Recently, this writer came across an interesting letter while researching the subject of Catholic immigration into the United States from other countries in the mid-19th century.

On April 18, 1856, the Bishop of Pittsburgh, the Rt. Reverend Michael O’Connor S.J., sent a letter—and a subscription check—to the Rev. J. Kelly, President of the Society for Promoting Catholic Settlements.

At first, it seemed as if it would be an organization to encourage further immigration into the U.S. from places such as Italy, and Ireland, the latter to escape the potato famine.

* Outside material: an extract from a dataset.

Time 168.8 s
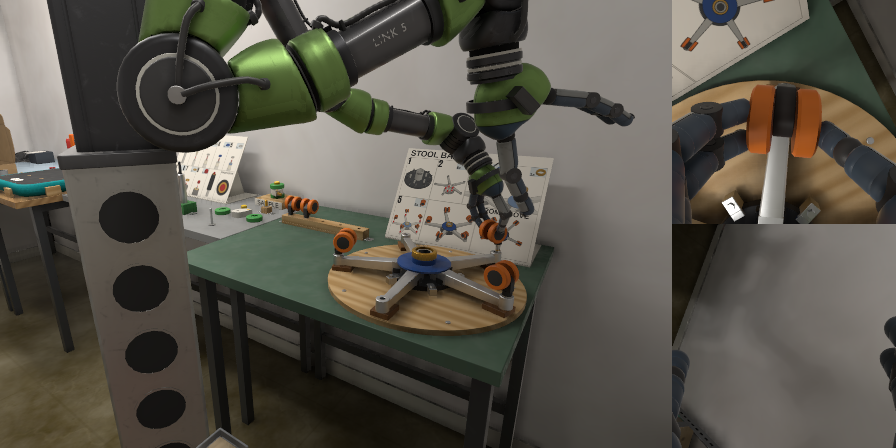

But no, it turned out to be a group dedicated to promoting Catholic immigration within the U.S., out of the slums of the big eastern cities to new settlements out west.

Bishop O’Connor went on to argue that the Society could help encourage such movement by building churches for the newcomers, and installing clergy as soon as possible. It could also help the settlers overcome any “difficulties” they might encounter. One such problem was all too common, the underhanded practices of some real estate operators, so vividly depicted in Charles Dickens’ novel Martin Chuzzlewit, for example, where the thriving frontier town of Eden depicted on a New York City map, is in reality a malarial backwater in swampy countryside.

Bishop O’Connor went on to deny in his letter that his support for the Society had anything to do with the antics of the American, or Know-Nothing Party, a thriving movement just then. The Know-Nothings got their nickname from their habit of answering “ I know nothing,” when anyone questioned them about their activities. They were strongly anti-Catholic, some even believing the Pope wanted to rule the United States.

There were other internal immigration societies at this time too, such as the Children’s Aid Society, the Women’s Protective Emigration Society, and the Irish Emigration Society. They too wanted people to escape the big city slums, though it might have helped to clear the said slums too, of course.

Oddly enough, at least a few clergy in the U.S., and in Ireland too, tried to discourage Catholic immigration to and within the United States. Some felt the voyage across the Atlantic Ocean was too perilous; others, unlike Bishop O’Connor, were afraid of the Know-Nothing Party; and one in Ireland cited America’s “awful climate.” If the latter was citing summers here in Washington, D.C., this writer couldn’t agree more.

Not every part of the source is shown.